CHARLES MIZRAHI: They remember they walked away, and they said, we’re not you know, we reject it. No one knew what it was. It was even they just walked away.
JASON GREENBLATT: I think that they rejected something that everyone read. Their prime minister was saying, I hope the peace plan is born dead. I mean, what kind of leader is that? If you don’t like the peace plan, you have in fact, sit down. Object. Object to every page. That’s okay, too. But to object to something you’ve never read or seen. I think that shows the credibility of that leadership.
CHARLES MIZRAHI: And just for our listeners to just get just get more context of this. Israel is a thriving democracy in a sea of really bad neighbors with very little natural resources. Yet in terms of technology, in terms of GDP per capita, in terms of amazing export, in terms of creation, innovation, entrepreneurship, it is it just goes through the stratosphere. I think they’re the second largest number of a country that’s on the. That’s on the Nasdaq. I think that should try. Well, I don’t think China’s number one anymore. But as a Nasdaq, I think there are more Israeli companies than any other country. Was that close or second or third or something?
JASON GREENBLATT: I’m not sure of the statistic, but they are thriving and popping and just it’s amazing. You know, you can’t walk down the street without walking into tons of entrepreneurs starting new startups every day.
CHARLES MIZRAHI: Yeah, I know what it’s silicon Wadi. It’s called even, you know, after Silicon Valley, it’s silicon Wadi. And almost every major technology company in the world has a presence in that area there virtually. You can go there and see Microsoft, Intel, Google, Facebook or Meta now, but it’s just absolutely amazing. It always looked to me if I was a leader of any of these Arab nations, I just want to jump on the bandwagon. You know, there was so much money going into Israel and leaving Israel in terms of brilliant ideas, technological innovations. And this is not stuff that requires hard resources. This is brainpower. So, anyone could do with a with an Internet connection, you know, coding it. And I always thought it would be brilliant. I’m sure there’s someone out there doing this. Ready, is Israel a Jewish state? Many of the I should say many a good proportion of the population are Sabbath observers. They observe the Sabbath.
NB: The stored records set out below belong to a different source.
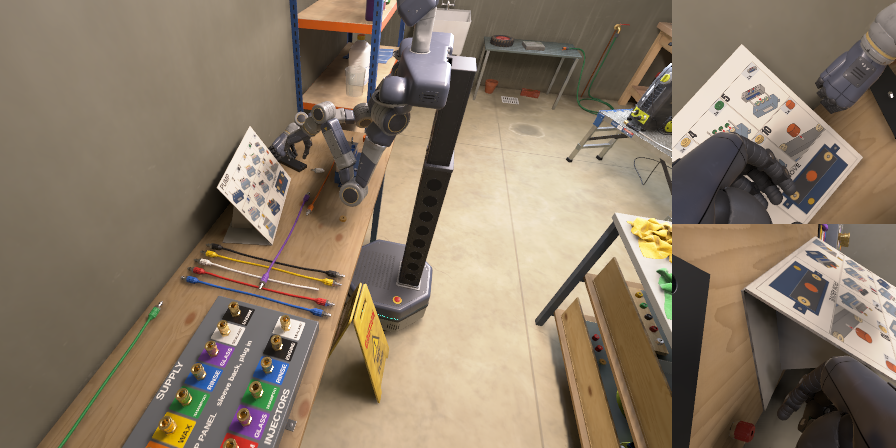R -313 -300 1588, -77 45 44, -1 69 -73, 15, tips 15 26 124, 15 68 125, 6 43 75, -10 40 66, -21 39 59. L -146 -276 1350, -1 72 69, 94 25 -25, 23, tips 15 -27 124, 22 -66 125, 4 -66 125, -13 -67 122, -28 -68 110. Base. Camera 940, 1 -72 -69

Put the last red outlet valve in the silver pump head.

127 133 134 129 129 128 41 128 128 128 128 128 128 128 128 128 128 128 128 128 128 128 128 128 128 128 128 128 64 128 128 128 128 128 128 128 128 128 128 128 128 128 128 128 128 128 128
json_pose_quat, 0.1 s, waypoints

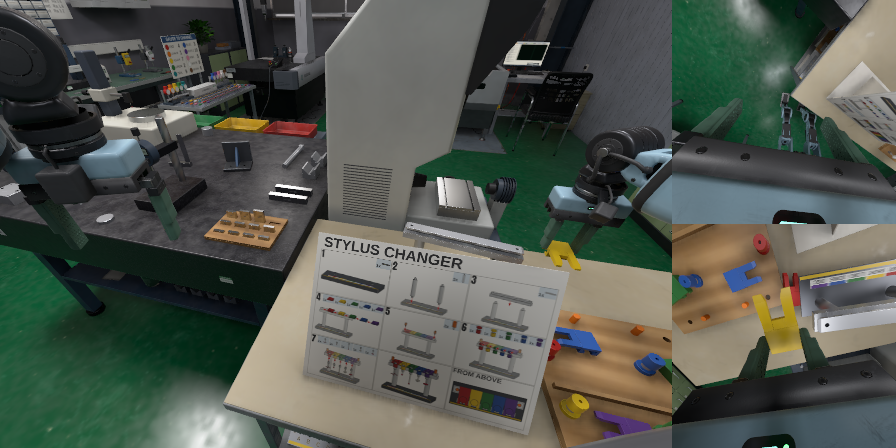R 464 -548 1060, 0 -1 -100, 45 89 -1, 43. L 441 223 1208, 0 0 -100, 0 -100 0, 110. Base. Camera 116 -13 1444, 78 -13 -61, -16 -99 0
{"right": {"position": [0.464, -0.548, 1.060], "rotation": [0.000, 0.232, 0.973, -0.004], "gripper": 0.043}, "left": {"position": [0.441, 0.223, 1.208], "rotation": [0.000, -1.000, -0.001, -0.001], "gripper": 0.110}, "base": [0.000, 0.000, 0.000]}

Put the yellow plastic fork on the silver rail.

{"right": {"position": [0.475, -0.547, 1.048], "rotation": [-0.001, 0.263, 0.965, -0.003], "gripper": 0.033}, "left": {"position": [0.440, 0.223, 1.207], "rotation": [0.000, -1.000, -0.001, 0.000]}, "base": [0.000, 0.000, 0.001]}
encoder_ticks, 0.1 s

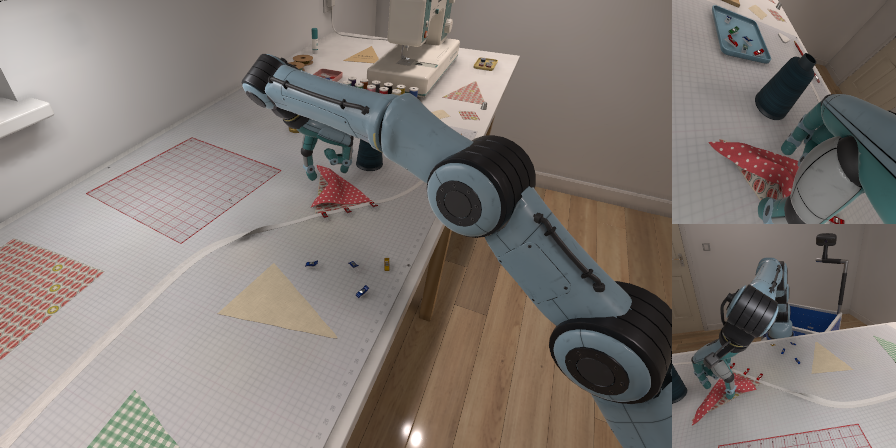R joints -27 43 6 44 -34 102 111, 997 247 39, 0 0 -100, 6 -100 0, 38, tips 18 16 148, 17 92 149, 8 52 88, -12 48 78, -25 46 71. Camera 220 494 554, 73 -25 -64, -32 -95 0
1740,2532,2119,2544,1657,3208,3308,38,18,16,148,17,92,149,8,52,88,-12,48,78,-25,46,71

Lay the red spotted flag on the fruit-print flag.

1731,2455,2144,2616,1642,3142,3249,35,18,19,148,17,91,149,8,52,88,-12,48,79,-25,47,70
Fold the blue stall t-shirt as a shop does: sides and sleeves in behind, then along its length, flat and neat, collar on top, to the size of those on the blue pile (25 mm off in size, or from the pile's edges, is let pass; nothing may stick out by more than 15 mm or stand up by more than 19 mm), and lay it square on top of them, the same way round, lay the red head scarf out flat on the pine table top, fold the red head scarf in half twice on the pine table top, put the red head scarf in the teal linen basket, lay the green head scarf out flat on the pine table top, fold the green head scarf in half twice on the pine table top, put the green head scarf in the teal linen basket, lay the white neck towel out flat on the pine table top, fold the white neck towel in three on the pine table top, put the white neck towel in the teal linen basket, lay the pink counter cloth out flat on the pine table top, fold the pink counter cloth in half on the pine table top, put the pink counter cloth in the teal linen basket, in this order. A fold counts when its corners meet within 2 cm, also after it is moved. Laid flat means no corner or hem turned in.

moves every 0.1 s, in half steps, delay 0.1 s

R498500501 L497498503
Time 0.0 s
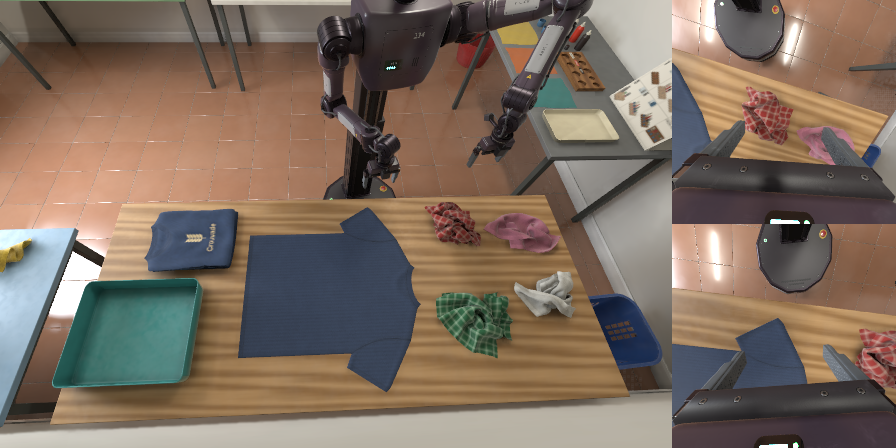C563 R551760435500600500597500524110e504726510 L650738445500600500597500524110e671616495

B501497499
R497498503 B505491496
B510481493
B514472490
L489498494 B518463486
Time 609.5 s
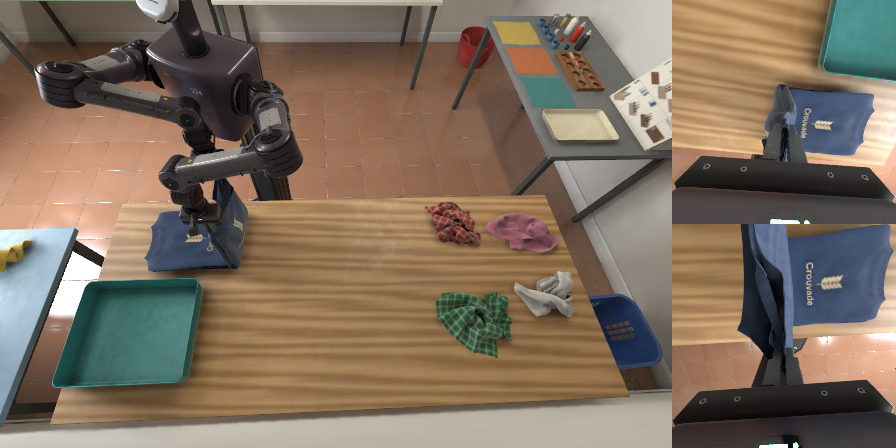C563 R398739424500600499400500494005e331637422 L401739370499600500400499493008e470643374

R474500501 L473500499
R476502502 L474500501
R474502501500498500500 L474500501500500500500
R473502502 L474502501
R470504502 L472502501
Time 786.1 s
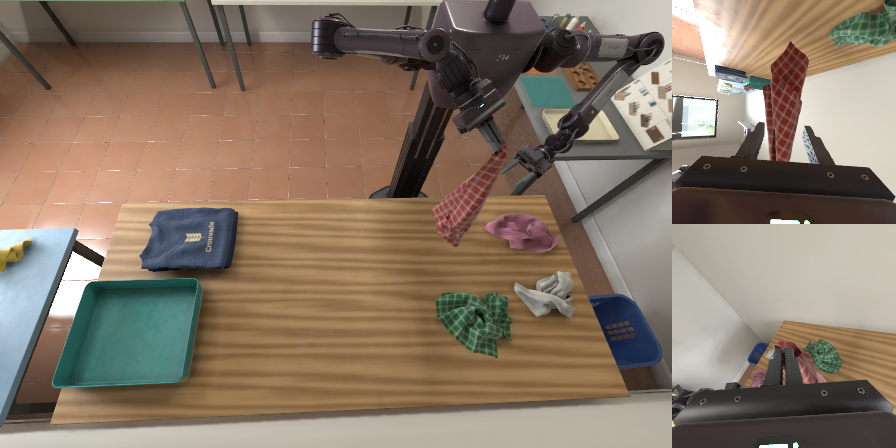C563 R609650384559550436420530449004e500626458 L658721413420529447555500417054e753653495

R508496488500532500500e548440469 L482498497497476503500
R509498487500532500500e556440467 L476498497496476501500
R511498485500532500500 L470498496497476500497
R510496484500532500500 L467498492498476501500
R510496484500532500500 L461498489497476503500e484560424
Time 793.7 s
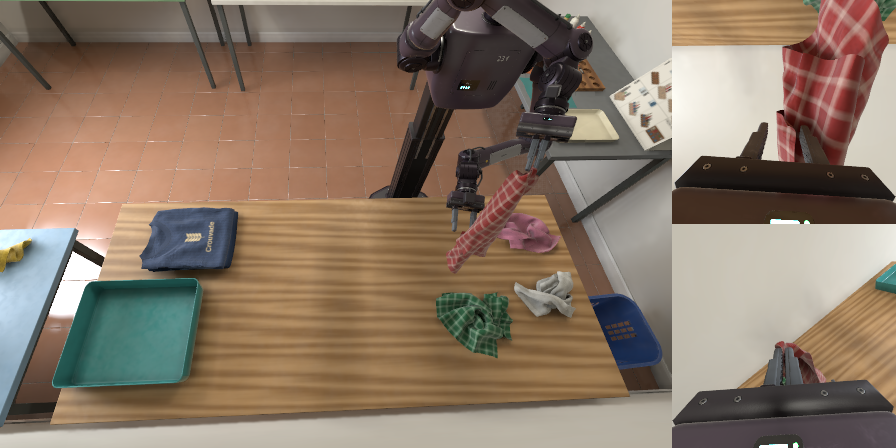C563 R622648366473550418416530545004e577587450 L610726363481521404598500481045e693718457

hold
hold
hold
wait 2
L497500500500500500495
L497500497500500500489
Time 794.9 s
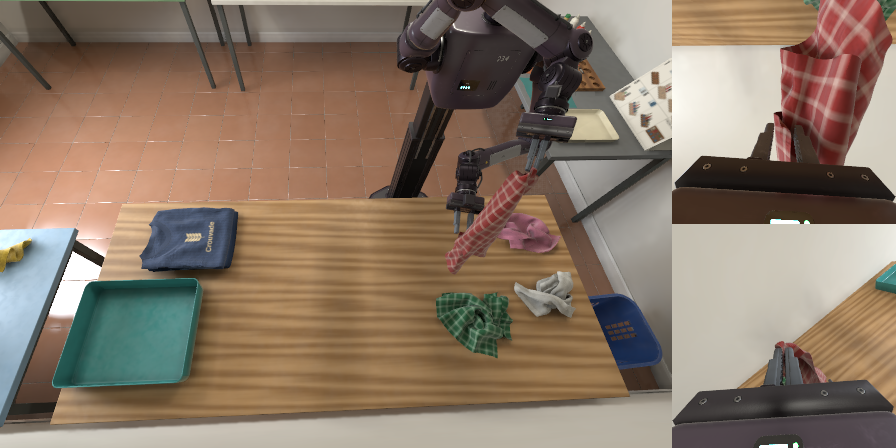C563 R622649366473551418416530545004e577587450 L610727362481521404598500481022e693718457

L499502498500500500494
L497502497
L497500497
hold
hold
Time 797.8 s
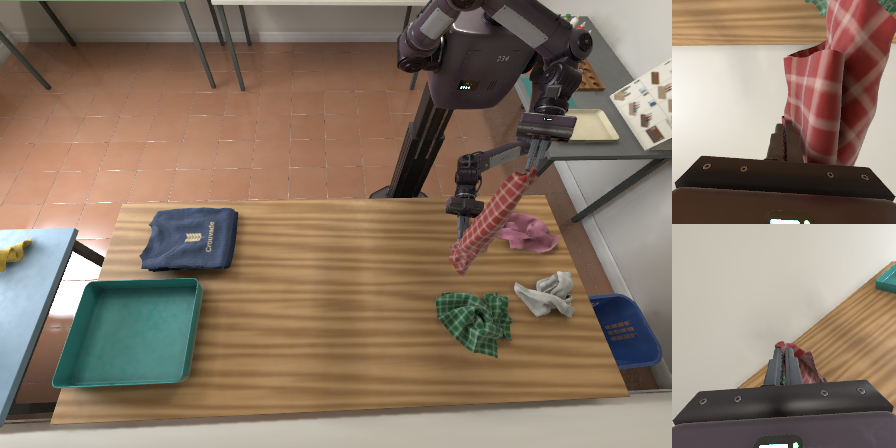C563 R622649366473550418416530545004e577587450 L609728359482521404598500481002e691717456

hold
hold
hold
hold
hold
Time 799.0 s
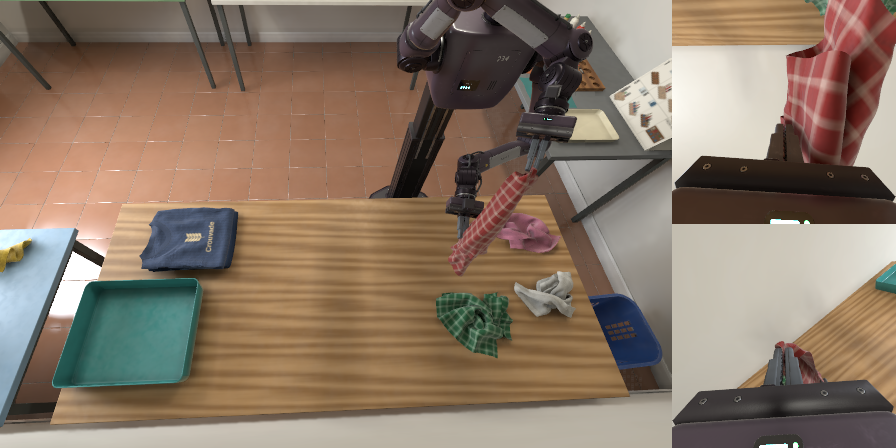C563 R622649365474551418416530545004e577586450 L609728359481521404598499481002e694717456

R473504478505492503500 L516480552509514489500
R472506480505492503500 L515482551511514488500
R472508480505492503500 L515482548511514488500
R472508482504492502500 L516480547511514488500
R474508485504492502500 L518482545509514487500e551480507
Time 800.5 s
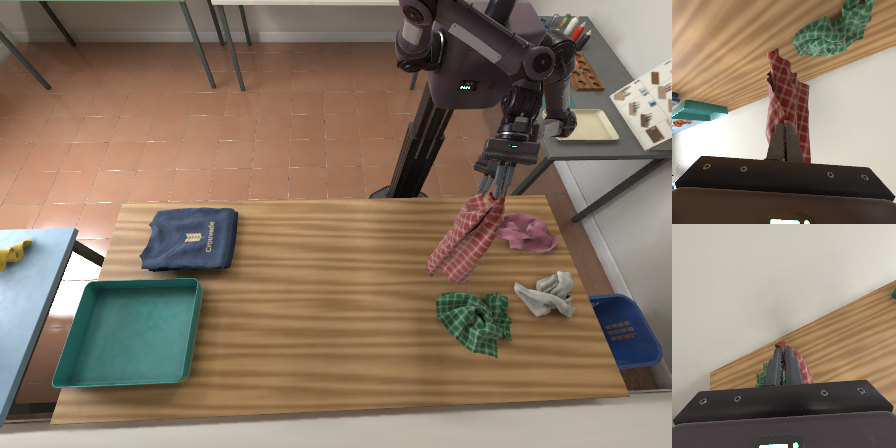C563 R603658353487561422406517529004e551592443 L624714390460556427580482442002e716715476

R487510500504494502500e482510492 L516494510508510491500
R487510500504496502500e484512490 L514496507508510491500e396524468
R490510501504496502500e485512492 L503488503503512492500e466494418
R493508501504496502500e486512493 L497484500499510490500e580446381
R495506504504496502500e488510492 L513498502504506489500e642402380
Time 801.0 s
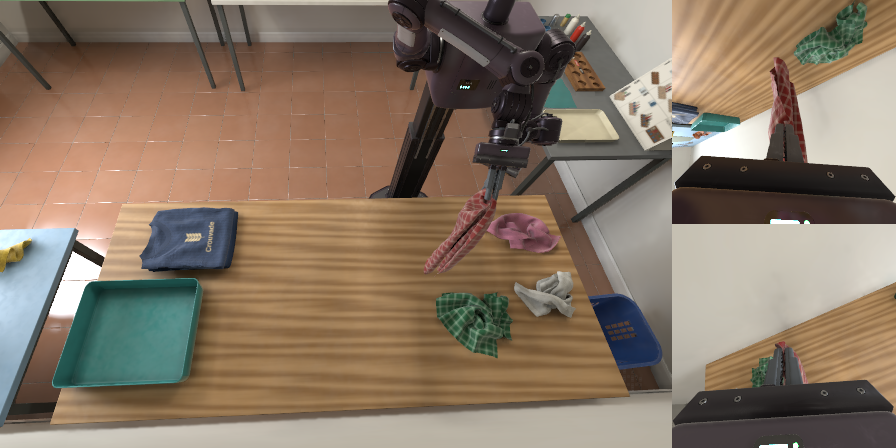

And here you have a population right next door, literally a few miles away that are young people, intelligent people, the Palestinians who could fill that gap when most of these people are off and they could have a programing economy going 24 seven. You know, it just it just never made any sense. If you’re any type of leader who care about your people, why aren’t you joining and linking up with Israel’s amazing, fast-growing GDP?
JASON GREENBLATT: Well, you hit a very important nail on the head, which is because the Palestinian leadership doesn’t care. So, one of my first trips to Israel, I was with Prime Minister Netanyahu, and he was extolling the virtues of the sale of Mobileye immobilized then and so. Sold for just a fortune of money. Right. That afternoon I ended up in the Palestinian areas, and I met a bunch of young Palestinian entrepreneurs. It was very fun and interesting.
CHARLES MIZRAHI: Before letting me just from there, Jason, that was the largest acquisition by Intel ever. Intel bought Mobileye. So small, Israel had a technology that Intel wanted. And this is Intel, a major, you know, one of the one of the capstone companies in technology, one of the huge one. And they went to Israel to purchase a company. Just think of the absurd that sounds.
JASON GREENBLATT: Yep. So, one of these young Palestinians came up to me and he said, Jason, help us create our own mobilize. And that message really stuck with me. So, I came back to the White House and found a U.S. tech company that was going to sponsor a TED type of conference, maybe not an actual TED conference, but one where we could bring young Palestinian entrepreneurs together with Israelis who know what they’re doing because they have years of experience with startups. I tried that this part wasn’t going to happen, but I also tried to get some Gulf countries to come in to become investors. But this was in 2017. Pretty early on in 2017, they weren’t able to even conceive of that notion. But I was able to get the Israelis on board. But you know what? The Palestinian leadership in Ramallah said? They said no. Why? Because they’re not interested in helping the economy. They’re not interested in really helping the people. They’re interested in getting the demands that they’re demanding, which is all of East Jerusalem, for Israel to go back to what are called wrongly called 67 borders. Those were just armistice lines. You know, they pretend as if those were borders of a Palestinian state that once existed. They aren’t. And after a lot a lot of negotiation. You know what I got? Okay, Jason, we’ll give you 10 to 20 Palestinians in a closed room. No press to make this happen. So, what good is that? I mean, first of all, I would lose my corporate sponsor. Second of all, how am I really helping with that kind of event? They don’t want to improve Palestinian lives. They have no interest in it. For those of your listeners who don’t know, for example, Jared created this amazing economic conference in Bahrain where we released the economic portion of the peace plan before the political portion. The Palestinian leadership boycotted the conference, even though it meant tremendous things to be able to, you know, for the Palestinian people. There were some Palestinians who came anyway. They were very courageous. Some of them got arrested when they returned back home. They’re just not interested in improving lives.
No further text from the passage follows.